数分ほど押し問答を続けているとエーミルがあることを提案した。
「ねえニーナちゃんって空中戦が得意なんだって? ならさ、俺様と勝負して俺様が勝ったらデートに付き合ってよ。俺様が負けたら諦めるってことでどう?」
「……それは、ええと」
ニーナは悩んでいるようだった。
確かに得意といっても新米であることに変わりはない。
経験値の差からしてもベテランのエーミルの方が上だ。
『ふぁああ ねえクリス、何が起こってるの?』
間の抜けた声でアリサが聞いてくる。
さっきからやけに静かだとは思っていたがどうやら寝ていたらしい。
『ニーナがデートをかけて模擬戦を申し込まれたんです』
『へぇ……なるほどねぇ、へへっ、いいこと思いついた』
アリサが楽しそうに笑った途端、とてつもなく嫌な予感がした。
全力でこの場を離れようとするも体を勝手に動かされてしまう。
自分の意思に反して体はニーナとエーミルの間に割り入っていた。
「あぁ、なんだよクリス。
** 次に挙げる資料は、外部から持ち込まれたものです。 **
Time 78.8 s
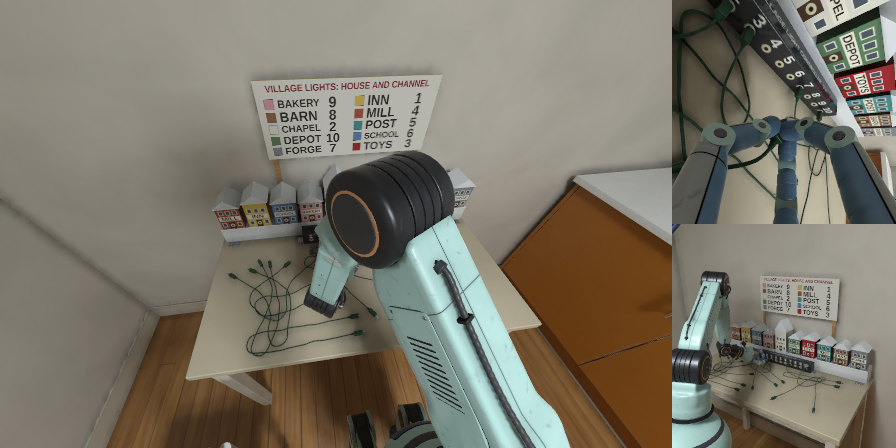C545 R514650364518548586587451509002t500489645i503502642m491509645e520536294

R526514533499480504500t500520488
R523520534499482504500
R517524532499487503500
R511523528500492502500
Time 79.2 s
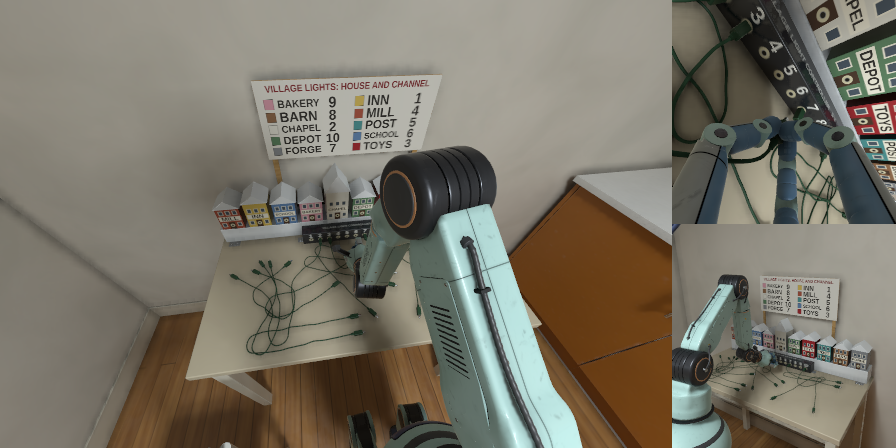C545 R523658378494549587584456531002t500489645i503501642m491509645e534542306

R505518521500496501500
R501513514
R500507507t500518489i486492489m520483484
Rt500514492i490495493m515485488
邪魔すんのか?」
こちらを睨みつけるエーミル。
こ、怖えぇ……
謝って全力でこの場を離脱しようと思い謝罪の言葉を口にした。
「ニーナと勝負するんならその前に俺と勝負してくださいよ」
……え? ちょっと待ってくれ! 俺はそんな事喋るつもりは
「もし俺が負けたらなんでもいうことを聞きますよ」
ちょっと、アリサさん!! 何勝手なこと言ってるんですかぁ!!
「もしかして新米の俺に負けると思ってるんですか?」
……あぁ、挑発までして……
「なんだとぉ!上等だコラ、お前を完膚なきまでに叩き潰してやるよ!」
完全にスイッチの入ったエーミル
普通だったはずの楽しい歓迎会は儚く消え去っていった。